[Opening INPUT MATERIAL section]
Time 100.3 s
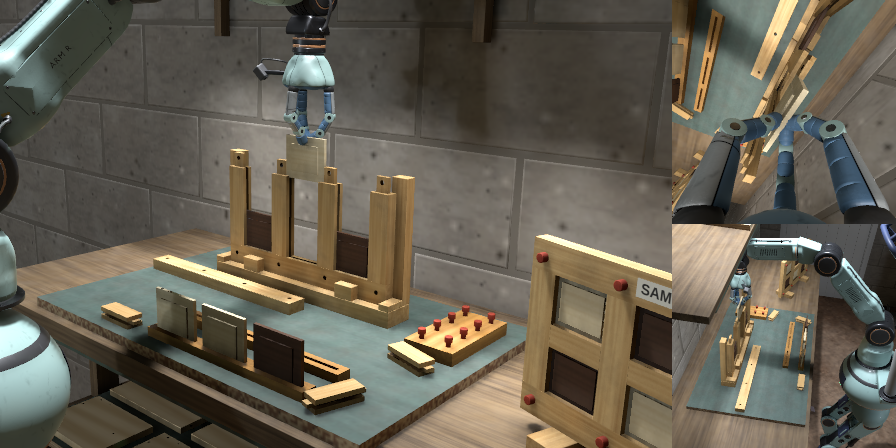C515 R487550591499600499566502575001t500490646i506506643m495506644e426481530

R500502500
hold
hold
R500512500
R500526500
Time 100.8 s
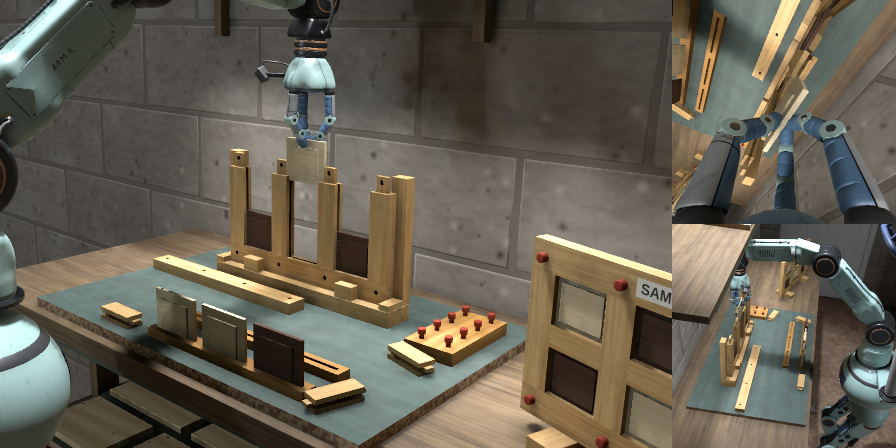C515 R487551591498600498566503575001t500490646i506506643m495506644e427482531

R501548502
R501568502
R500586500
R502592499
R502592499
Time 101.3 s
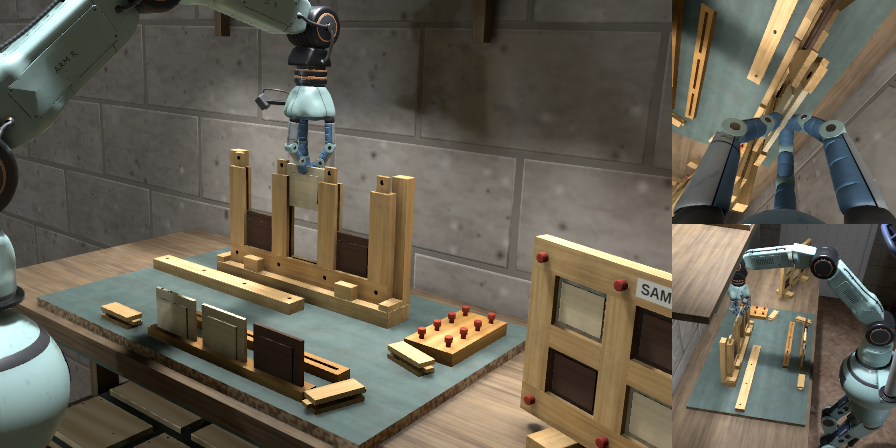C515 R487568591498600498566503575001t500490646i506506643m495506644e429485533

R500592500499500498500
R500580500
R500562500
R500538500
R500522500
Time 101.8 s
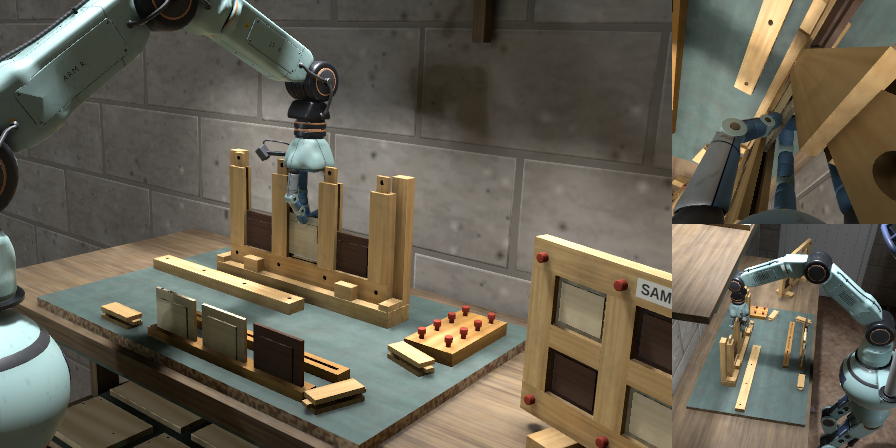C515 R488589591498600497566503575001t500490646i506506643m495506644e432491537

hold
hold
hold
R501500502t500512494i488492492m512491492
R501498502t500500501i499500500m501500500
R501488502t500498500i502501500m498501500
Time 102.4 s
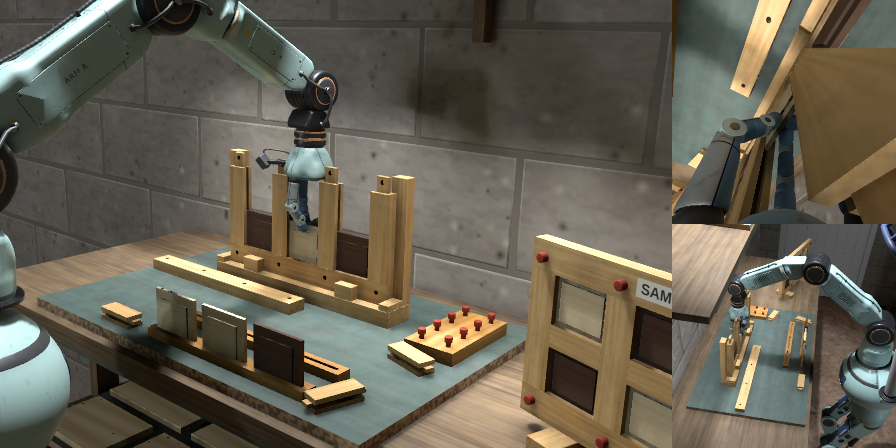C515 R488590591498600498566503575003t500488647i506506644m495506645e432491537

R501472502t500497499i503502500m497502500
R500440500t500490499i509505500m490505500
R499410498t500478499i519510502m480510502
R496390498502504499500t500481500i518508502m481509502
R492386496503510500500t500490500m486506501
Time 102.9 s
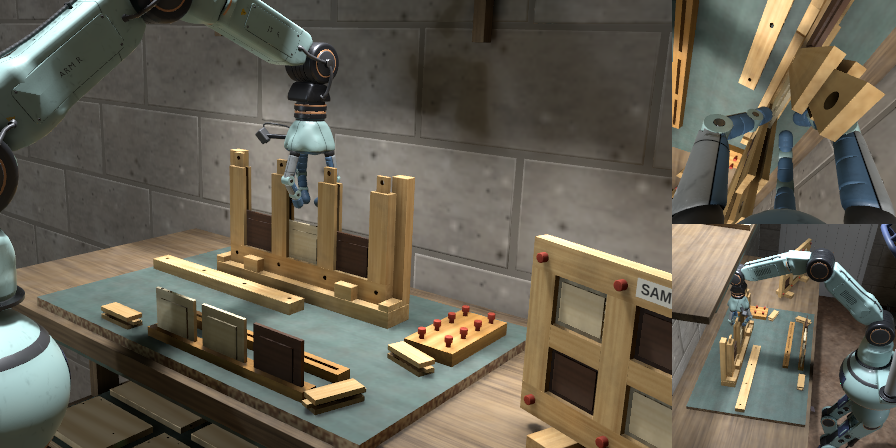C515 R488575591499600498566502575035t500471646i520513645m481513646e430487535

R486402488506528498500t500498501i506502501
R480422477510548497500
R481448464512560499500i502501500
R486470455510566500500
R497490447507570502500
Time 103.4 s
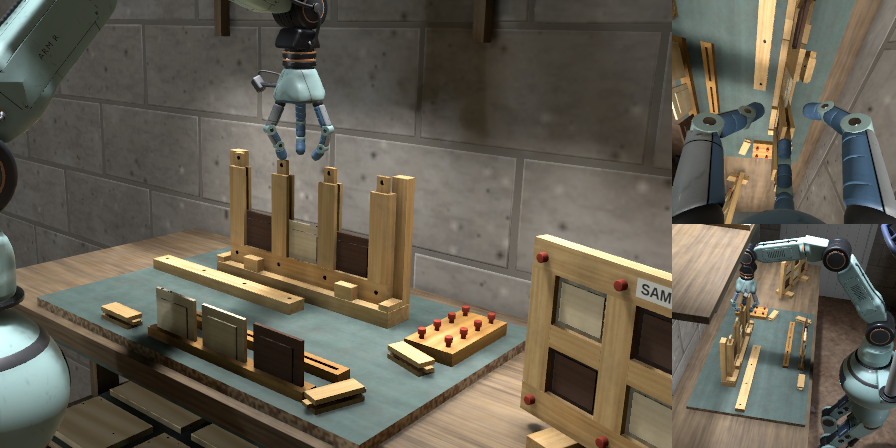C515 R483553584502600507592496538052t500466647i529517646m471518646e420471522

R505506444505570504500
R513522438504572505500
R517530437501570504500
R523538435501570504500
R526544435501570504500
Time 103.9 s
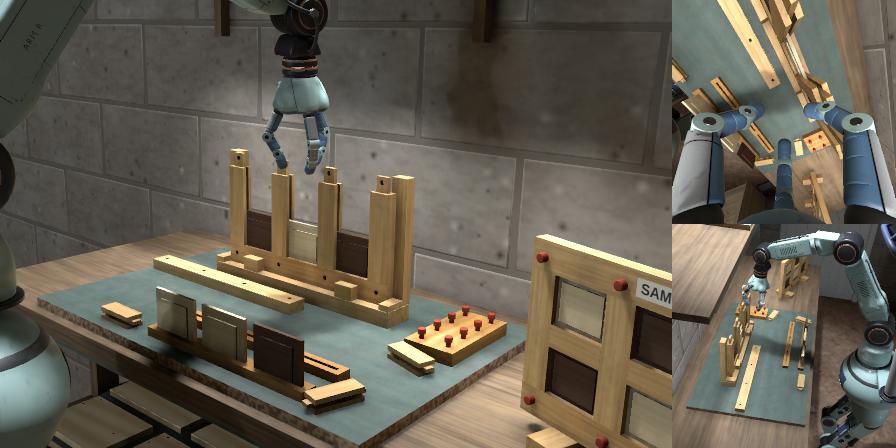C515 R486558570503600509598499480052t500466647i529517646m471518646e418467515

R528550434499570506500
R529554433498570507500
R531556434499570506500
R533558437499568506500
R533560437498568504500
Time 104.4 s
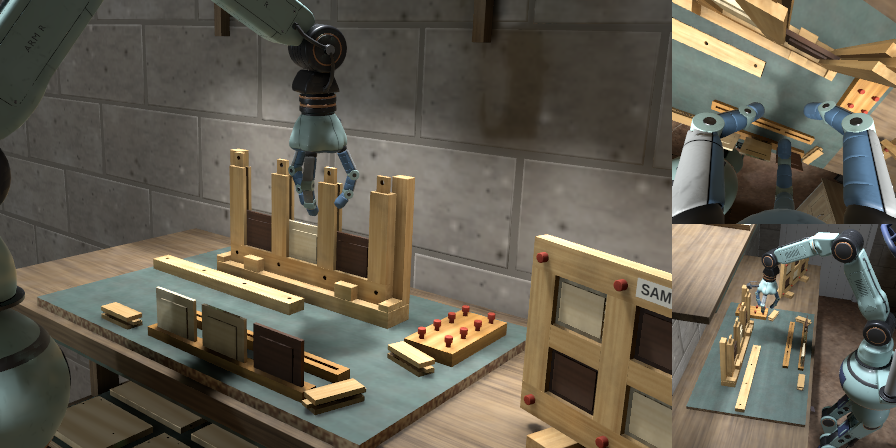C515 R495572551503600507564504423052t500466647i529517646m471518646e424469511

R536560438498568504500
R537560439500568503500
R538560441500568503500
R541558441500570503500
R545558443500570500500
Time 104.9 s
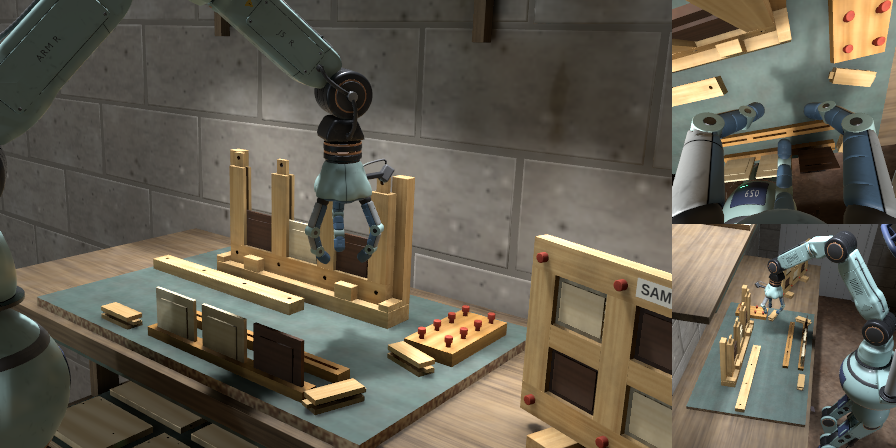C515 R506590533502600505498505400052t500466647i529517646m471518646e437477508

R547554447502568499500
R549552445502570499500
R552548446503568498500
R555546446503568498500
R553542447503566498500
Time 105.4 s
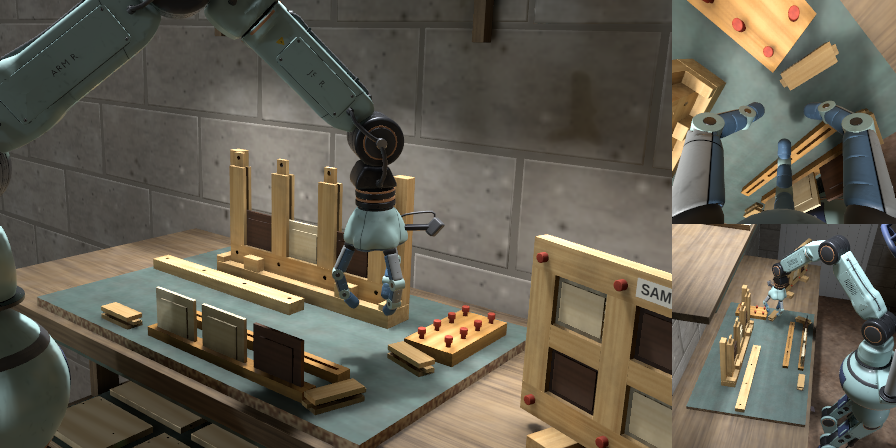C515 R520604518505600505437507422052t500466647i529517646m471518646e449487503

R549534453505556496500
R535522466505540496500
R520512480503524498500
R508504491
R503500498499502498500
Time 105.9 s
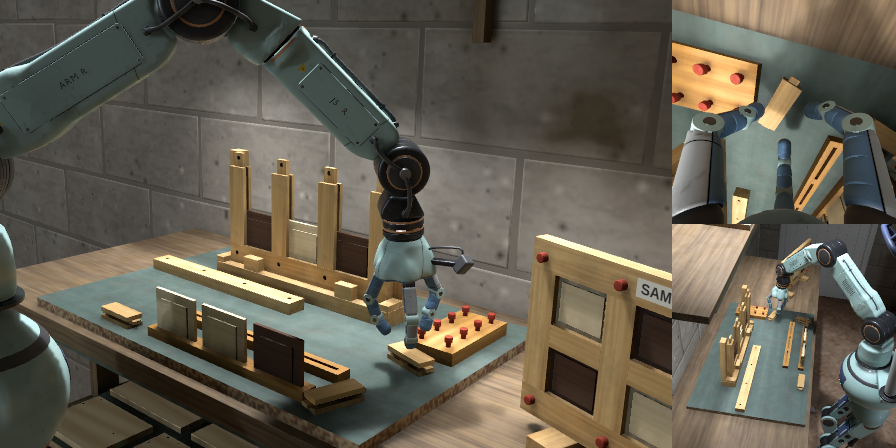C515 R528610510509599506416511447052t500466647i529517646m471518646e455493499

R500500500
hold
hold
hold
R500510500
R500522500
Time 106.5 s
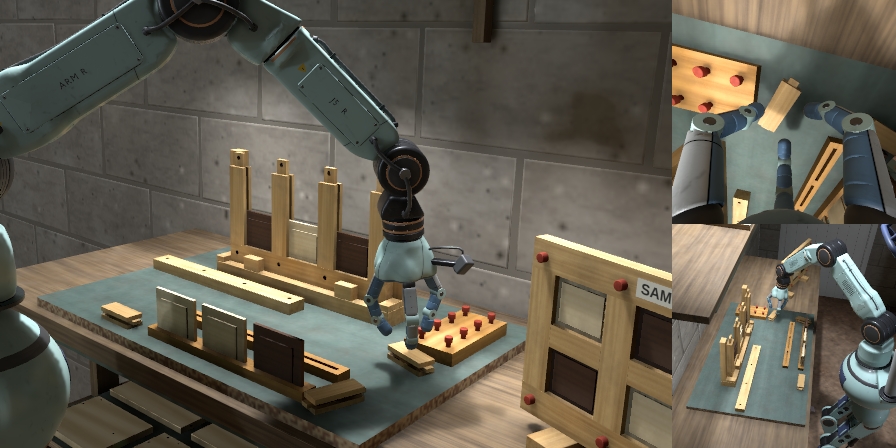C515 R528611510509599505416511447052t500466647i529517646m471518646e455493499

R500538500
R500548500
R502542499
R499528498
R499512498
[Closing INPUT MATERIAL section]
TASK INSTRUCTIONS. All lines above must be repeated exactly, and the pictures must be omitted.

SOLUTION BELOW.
Time 100.3 s
C515 R487550591499600499566502575001t500490646i506506643m495506644e426481530

R500502500
hold
hold
R500512500
R500526500
Time 100.8 s
C515 R487551591498600498566503575001t500490646i506506643m495506644e427482531

R501548502
R501568502
R500586500
R502592499
R502592499
Time 101.3 s
C515 R487568591498600498566503575001t500490646i506506643m495506644e429485533

R500592500499500498500
R500580500
R500562500
R500538500
R500522500
Time 101.8 s
C515 R488589591498600497566503575001t500490646i506506643m495506644e432491537

hold
hold
hold
R501500502t500512494i488492492m512491492
R501498502t500500501i499500500m501500500
R501488502t500498500i502501500m498501500
Time 102.4 s
C515 R488590591498600498566503575003t500488647i506506644m495506645e432491537

R501472502t500497499i503502500m497502500
R500440500t500490499i509505500m490505500
R499410498t500478499i519510502m480510502
R496390498502504499500t500481500i518508502m481509502
R492386496503510500500t500490500m486506501
Time 102.9 s
C515 R488575591499600498566502575035t500471646i520513645m481513646e430487535

R486402488506528498500t500498501i506502501
R480422477510548497500
R481448464512560499500i502501500
R486470455510566500500
R497490447507570502500
Time 103.4 s
C515 R483553584502600507592496538052t500466647i529517646m471518646e420471522

R505506444505570504500
R513522438504572505500
R517530437501570504500
R523538435501570504500
R526544435501570504500
Time 103.9 s
C515 R486558570503600509598499480052t500466647i529517646m471518646e418467515

R528550434499570506500
R529554433498570507500
R531556434499570506500
R533558437499568506500
R533560437498568504500
Time 104.4 s
C515 R495572551503600507564504423052t500466647i529517646m471518646e424469511

R536560438498568504500
R537560439500568503500
R538560441500568503500
R541558441500570503500
R545558443500570500500
Time 104.9 s
C515 R506590533502600505498505400052t500466647i529517646m471518646e437477508

R547554447502568499500
R549552445502570499500
R552548446503568498500
R555546446503568498500
R553542447503566498500
Time 105.4 s
C515 R520604518505600505437507422052t500466647i529517646m471518646e449487503

R549534453505556496500
R535522466505540496500
R520512480503524498500
R508504491
R503500498499502498500
Time 105.9 s
C515 R528610510509599506416511447052t500466647i529517646m471518646e455493499

R500500500
hold
hold
hold
R500510500
R500522500
Time 106.5 s
C515 R528611510509599505416511447052t500466647i529517646m471518646e455493499

R500538500
R500548500
R502542499
R499528498
R499512498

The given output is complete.